Q18. Outline the product formed when D-glucose is treated with the following reagents:
- (a) Br₂ water: D-glucose is oxidized to gluconic acid (COOH group at C1). Br₂ water specifically oxidizes the aldehyde group (−CHO) to carboxylic acid (−COOH).
- (b) HNO₃: Both terminal groups are oxidized — D-glucose gives saccharic acid (both C1 and C6 become COOH).
- (c) H₂N-OH (hydroxylamine): D-glucose forms glucose oxime (C=N-OH bond at C1).

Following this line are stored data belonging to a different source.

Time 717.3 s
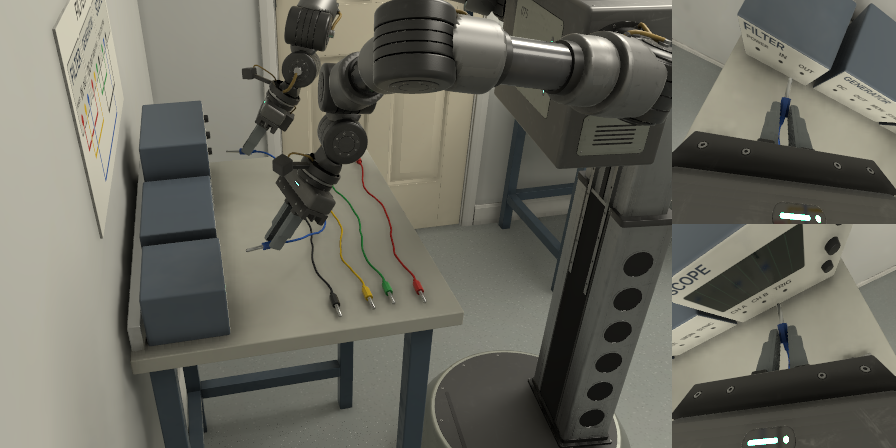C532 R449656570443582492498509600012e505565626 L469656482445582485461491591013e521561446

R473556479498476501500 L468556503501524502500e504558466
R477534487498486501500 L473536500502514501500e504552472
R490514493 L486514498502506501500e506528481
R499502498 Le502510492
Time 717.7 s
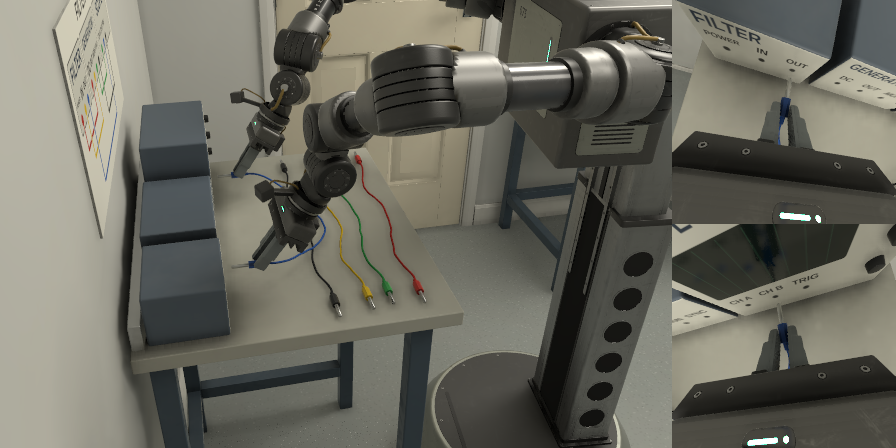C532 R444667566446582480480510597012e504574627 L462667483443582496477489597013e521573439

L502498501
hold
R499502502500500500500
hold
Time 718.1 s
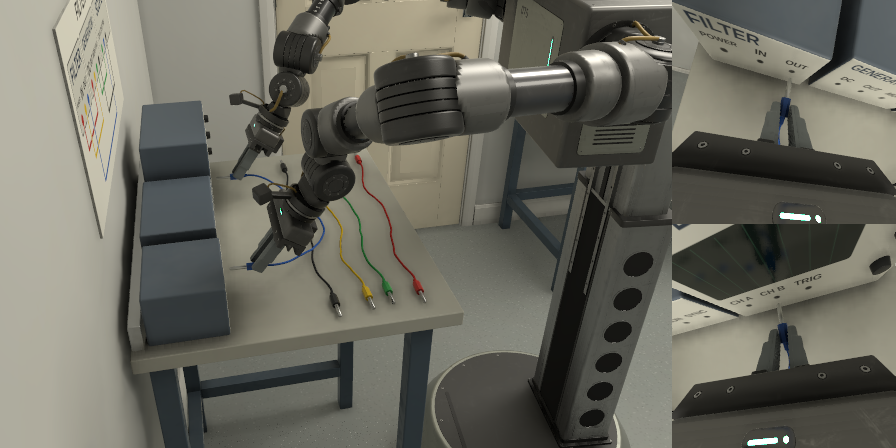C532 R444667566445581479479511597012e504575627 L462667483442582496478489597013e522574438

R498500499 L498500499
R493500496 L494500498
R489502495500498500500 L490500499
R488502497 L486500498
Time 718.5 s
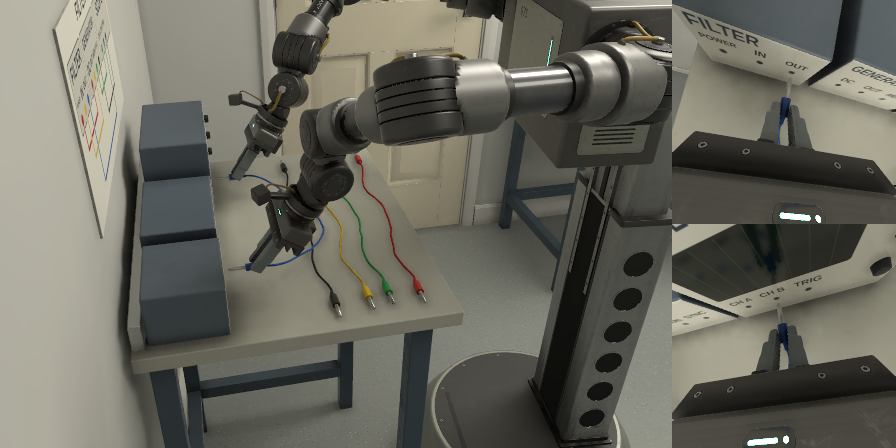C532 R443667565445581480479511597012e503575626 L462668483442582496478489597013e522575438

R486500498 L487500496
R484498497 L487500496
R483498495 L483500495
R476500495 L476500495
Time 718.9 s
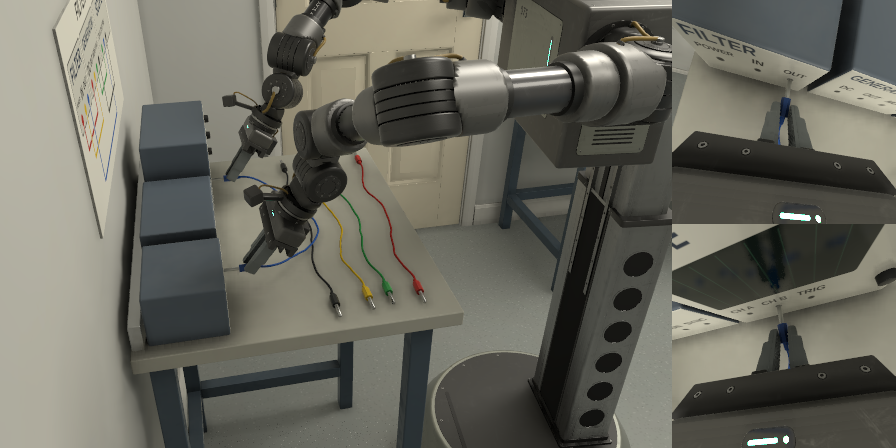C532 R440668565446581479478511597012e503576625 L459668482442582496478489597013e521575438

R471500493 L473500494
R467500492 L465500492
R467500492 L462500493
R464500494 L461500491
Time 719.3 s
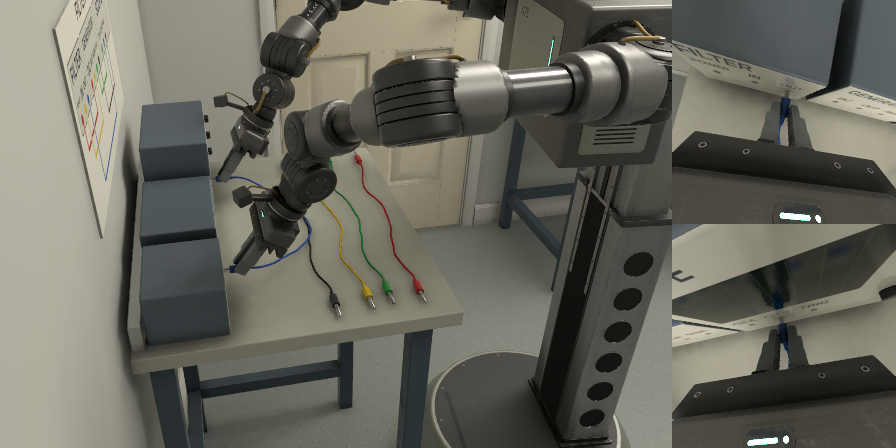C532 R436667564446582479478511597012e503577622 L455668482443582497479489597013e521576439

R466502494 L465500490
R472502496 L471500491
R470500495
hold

- (d) (CH₃CO)₂O (acetic anhydride): D-glucose forms pentaacetate — all five −OH groups are acetylated.
- (e) NH₂OH + H⁺ (phenylhydrazine): D-glucose forms glucosazone (yellow crystalline osazone).
✅ Section D: Numerical Problems (3+4 Marks)

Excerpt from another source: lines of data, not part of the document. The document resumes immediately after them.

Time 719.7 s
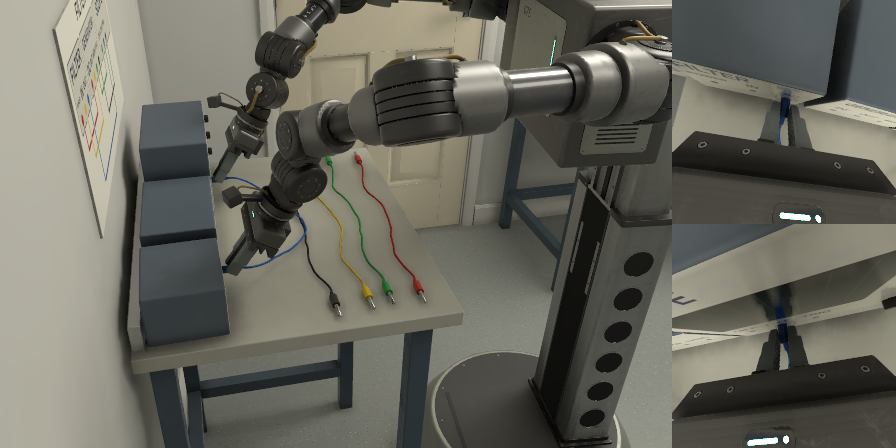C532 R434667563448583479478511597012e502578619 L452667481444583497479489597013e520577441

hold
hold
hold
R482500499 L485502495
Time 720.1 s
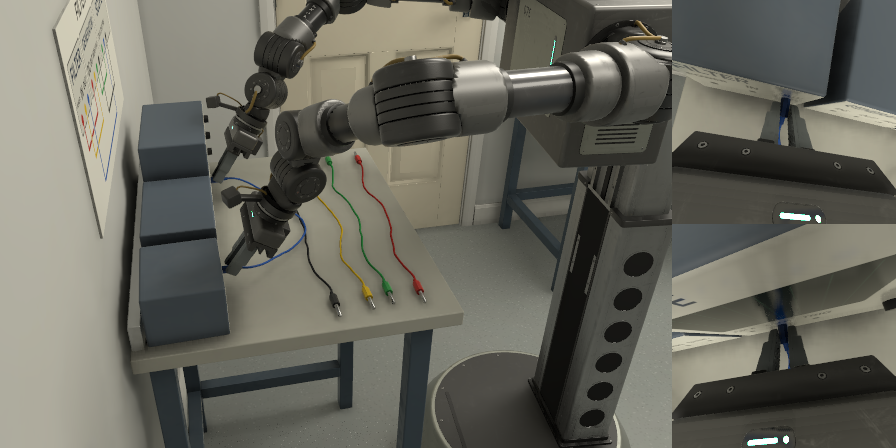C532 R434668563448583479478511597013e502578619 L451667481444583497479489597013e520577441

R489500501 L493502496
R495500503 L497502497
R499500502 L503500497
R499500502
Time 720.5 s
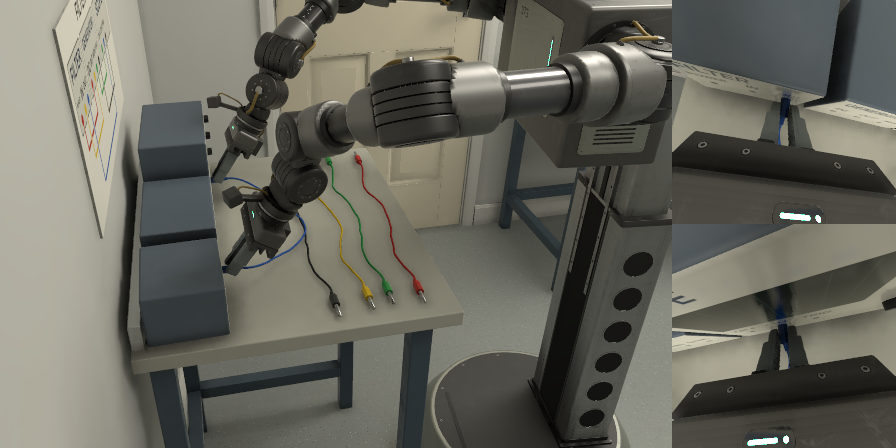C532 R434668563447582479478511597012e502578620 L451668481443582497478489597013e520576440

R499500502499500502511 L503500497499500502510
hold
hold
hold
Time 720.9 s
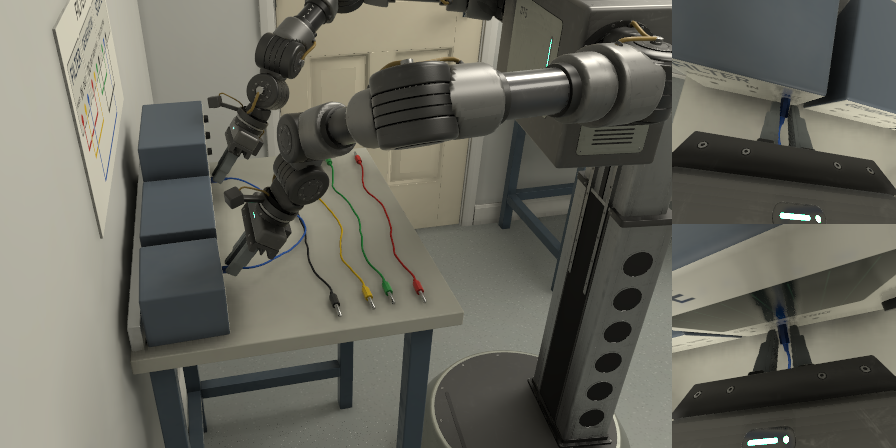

Q19. A 0.5 g sample containing Na₂CO₃·10H₂O and inert impurities is titrated against 0.1 M HCl. The endpoint is reached at 22.4 mL of HCl. Calculate the percentage purity of the sample.
Solution:
Reaction: Na₂CO₃ + 2HCl → 2NaCl + H₂O + CO₂
Moles of HCl used = M × V(L) = 0.1 × (22.4/1000) = 0.00224 mol
Moles of Na₂CO₃ = ½ × moles of HCl = 0.00112 mol
Molar mass of Na₂CO₃·10H₂O = (2×23) + 12 + (3×16) + 10×(2+16) = 46 + 12 + 48 + 180 = 286 g/mol
Mass of pure Na₂CO₃·10H₂O = 0.00112 × 286 = 0.3203 g
Percentage purity = (0.3203 / 0.5) × 100 = 64.06%
Q20. The rate constant of a first-order reaction is 2.5 × 10⁻³ s⁻¹ at 300 K. Calculate the activation energy if the pre-exponential factor is 1.2 × 10¹³ s⁻¹. (R = 8.314 J/mol·K)
Solution:
Using Arrhenius equation: k = Ae^(−Ea/RT)
ln(k) = ln(A) − Ea/(RT)
ln(2.5 × 10⁻³) = ln(1.2 × 10¹³) − Ea/(8.314 × 300)
ln(2.5) + ln(10⁻³) = ln(1.2) + ln(10¹³) − Ea/(2494.2)

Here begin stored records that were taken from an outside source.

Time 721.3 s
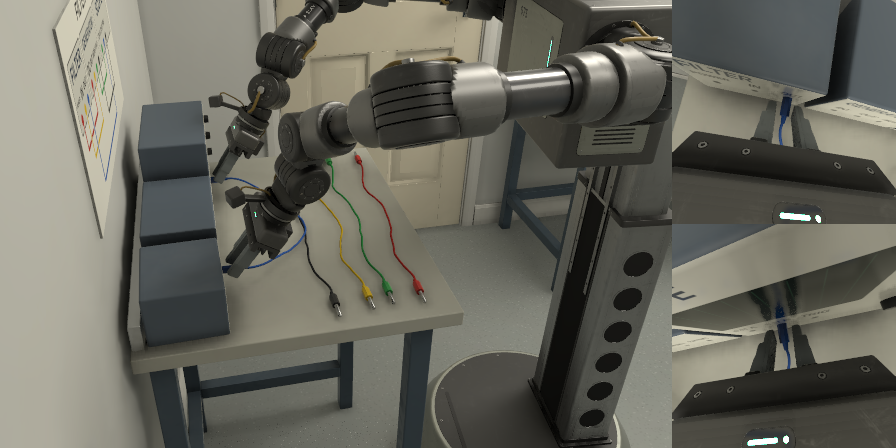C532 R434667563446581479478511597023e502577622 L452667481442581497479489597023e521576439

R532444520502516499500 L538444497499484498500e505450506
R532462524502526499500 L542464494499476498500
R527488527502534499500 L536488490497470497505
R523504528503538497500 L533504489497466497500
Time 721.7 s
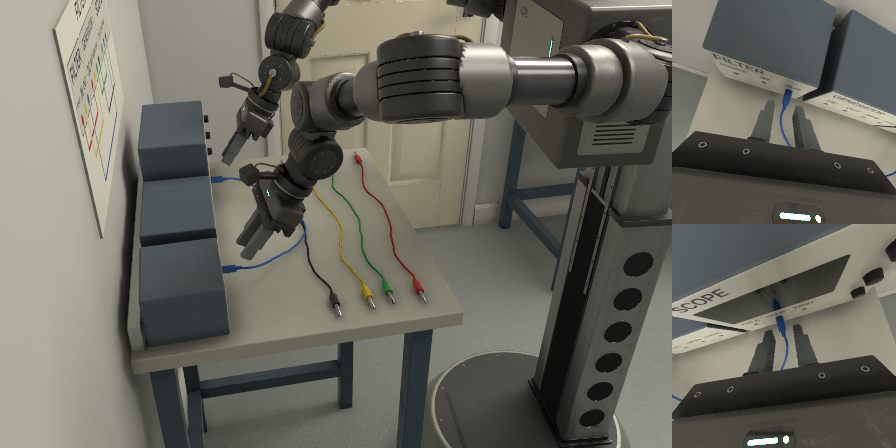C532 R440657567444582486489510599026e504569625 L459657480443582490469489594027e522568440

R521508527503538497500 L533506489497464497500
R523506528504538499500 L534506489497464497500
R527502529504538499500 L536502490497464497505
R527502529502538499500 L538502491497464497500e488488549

0.9163 − 6.9078 = 0.1823 + 29.9336 − Ea/2494.2
−5.9915 = 30.1159 − Ea/2494.2
Ea/2494.2 = 30.1159 + 5.9915 = 36.1074
Ea = 36.1074 × 2494.2 = 90,028 J/mol ≈ 90.03 kJ/mol
📊 Topic-Wise Weightage Analysis
| Topic | Question Numbers | Total Marks |
|---|---|---|
| Solid State | Q1 | 1 |
| Solutions | Q2, Q5, Q11 | 7 |
| Chemical Kinetics | Q7, Q10, Q20 | 8 |
| Electrochemistry | Q6, Q17 | 7 |
| Surface Chemistry | Q12 | 3 |
| p-Block Elements | Q16 | 5 |
| Coordination Compounds | Q8 | 1 |
| Organic Chemistry (Haloalkanes) | Q4, Q13 | 5 |
| Alcohols, Phenols, Ethers | – | – |
| Biomolecules | Q18 | 5 |
| Chemistry in Everyday Life | Q9 | 1 |
| Metallurgy | Q15 | 3 |
| Stoichiometry & Titration | Q19 | 4 |
🎯 Expert Tips to Score 90%+ in Chemistry Board Exam
- Master NCERT thoroughly — 80% of questions come directly from NCERT textbook
- Practice numerical problems daily — physical chemistry carries 15-20 marks
- Learn named reactions with mechanisms — draw arrow pushing mechanisms for all organic reactions
- Create a formula sheet — colligative properties, rate equations, Nernst equation, Ksp
- Solve at least 10 previous year papers — identify recurring question patterns
- Focus on 3-4 mark questions — they are the easiest to score if concepts are clear
- Use diagrams and flowcharts — metallurgy flowcharts, crystal structures, cell diagrams
- Attempt MCQs first — 15 marks in Section A can be secured in 20 minutes
- Write balanced equations every time — partial equations lose marks
- Practice time management — allocate 60 min for Section A+B, 60 min for C, 30 min for D, 30 min for revision
🔍 Download MP Board Previous Year Papers
Regular practice of previous year question papers is the most effective strategy for board exam preparation. The 2024 Chemistry paper shows that:
- Numerical problems focus on solutions, kinetics, and electrochemistry
- Organic chemistry questions test IUPAC nomenclature, reaction mechanisms, and conversions
- Inorganic chemistry mainly covers coordination compounds, p-block, and d-and f-block elements
- Physical chemistry requires strong numerical aptitude and formula application
Practice this solved paper multiple times, time yourself, and check your answers against the detailed solutions provided. Good luck with your 2027 MP Board Chemistry exam!